今天我们来学一些关于模型加载的内容:
之前的内容中,我们始终使用我们的两个图片作为我们的操作对象(笑脸和箱子),但现在让我们来考虑导入一些真正的cool的模型。
Assimp
要导入模型,就需要这个模型的加载库。
本质上来说ASSIMP库就是一个插件的集合,针对不同格式的模型我们使用不同的插件来进行解析。可以看到ASSIMP库的工作原理就是将导入的模型文件,划分为节点、网格和材质,我们的节点是树状结构,而节点中存在的网格值实际上是通过索引在网格中读取的,真正的网格值存储在mMeshes[]数组中。
现在我们需要去实现属于我们的Mesh类:
Mesh
我们可以回想网格中需要什么,一个网格中肯定需要有顶点,当然还需要纹理,我们将这两个要素写成两个结构体:
struct Vertex {
glm::vec3 Position;
glm::vec3 Normal;
glm::vec2 TexCoords;
};
struct Texture {
unsigned int id;
string type;
};顶点中包含位置向量、法线向量与纹理向量坐标,而纹理中包含一个ID与一个类型;
现在让我们完成基本的Mesh类的成员:
class Mesh {
public:
/* 网格数据 */
vector<Vertex> vertices;
vector<unsigned int> indices;
vector<Texture> textures;
/* 函数 */
Mesh(vector<Vertex> vertices, vector<unsigned int> indices, vector<Texture> textures);
void Draw(Shader &shader);
private:
/* 渲染数据 */
unsigned int VAO, VBO, EBO;
/* 函数 */
void setupMesh();
}; 顶点、纹理的数组与索引数组,构造函数与绘制函数(参数为我们之前写好的着色器),将VAO、VBO、EBO都作为private成员。
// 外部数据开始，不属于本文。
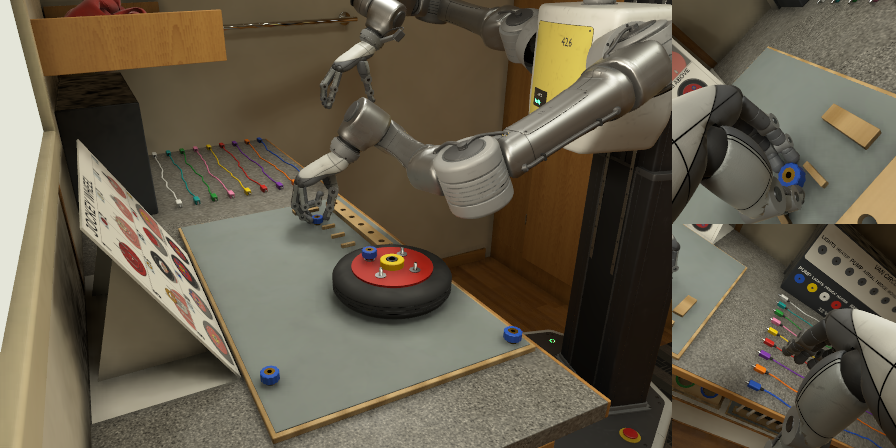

Mesh(vector<Vertex> vertices, vector<unsigned int> indices, vector<Texture> textures)
{
this->vertices = vertices;
this->indices = indices;
this->textures = textures;
setupMesh();
}这是构造函数的内容,我们调用了setupMesh函数来初始化网格。
既然要初始化网格,那当然得让网格类中的每个成员都初始化,回想我们的成员,显然顶点、纹理和索引是后续接收的输入,那么我们主要得初始化我们的VAO、VBO、EBO:
void setupMesh()
{
glGenVertexArrays(1, &VAO);
glGenBuffers(1, &VBO);
glGenBuffers(1, &EBO);
glBindVertexArray(VAO);
glBindBuffer(GL_ARRAY_BUFFER, VBO);
glBufferData(GL_ARRAY_BUFFER, vertices.size() * sizeof(Vertex), &vertices[0], GL_STATIC_DRAW);
glBindBuffer(GL_ELEMENT_ARRAY_BUFFER, EBO);
glBufferData(GL_ELEMENT_ARRAY_BUFFER, indices.size() * sizeof(unsigned int),
&indices[0], GL_STATIC_DRAW);
// 顶点位置
glEnableVertexAttribArray(0);
glVertexAttribPointer(0, 3, GL_FLOAT, GL_FALSE, sizeof(Vertex), (void*)0);
// 顶点法线
glEnableVertexAttribArray(1);
glVertexAttribPointer(1, 3, GL_FLOAT, GL_FALSE, sizeof(Vertex), (void*)offsetof(Vertex, Normal));
// 顶点纹理坐标
glEnableVertexAttribArray(2);
glVertexAttribPointer(2, 2, GL_FLOAT, GL_FALSE, sizeof(Vertex), (void*)offsetof(Vertex, TexCoords));
glBindVertexArray(0);
} 可以看到和之前我们写的代码并没有太大区别。
然后是定义我们的Draw函数:
void Draw(Shader shader)
{
unsigned int diffuseNr = 1;
unsigned int specularNr = 1;
for(unsigned int i = 0; i < textures.size(); i++)
{
glActiveTexture(GL_TEXTURE0 + i); // 在绑定之前激活相应的纹理单元
// 获取纹理序号(diffuse_textureN 中的 N)
string number;
string name = textures[i].type;
if(name == "texture_diffuse")
number = std::to_string(diffuseNr++);
else if(name == "texture_specular")
number = std::to_string(specularNr++);
shader.setInt(("material." + name + number).c_str(), i);
glBindTexture(GL_TEXTURE_2D, textures[i].id);
}
glActiveTexture(GL_TEXTURE0);
// 绘制网格
glBindVertexArray(VAO);
glDrawElements(GL_TRIANGLES, indices.size(), GL_UNSIGNED_INT, 0);
glBindVertexArray(0);
}在这段代码中,我们主要做的事就是将纹理数组中的纹理激活并获取其类型(漫反射/镜面反射),然后绑定并整合后绑定在VAO上并使用glDrawElements来绘制。
创建好网格类之后,让我们来创建最终的Model类:
Model
我们先来看public的部分:
public:
// model data
vector<Texture> textures_loaded; // stores all the textures loaded so far, optimization to make sure textures aren't loaded more than once.
vector<Mesh> meshes;
string directory;
bool gammaCorrection;//是否开启伽马矫正
// constructor, expects a filepath to a 3D model.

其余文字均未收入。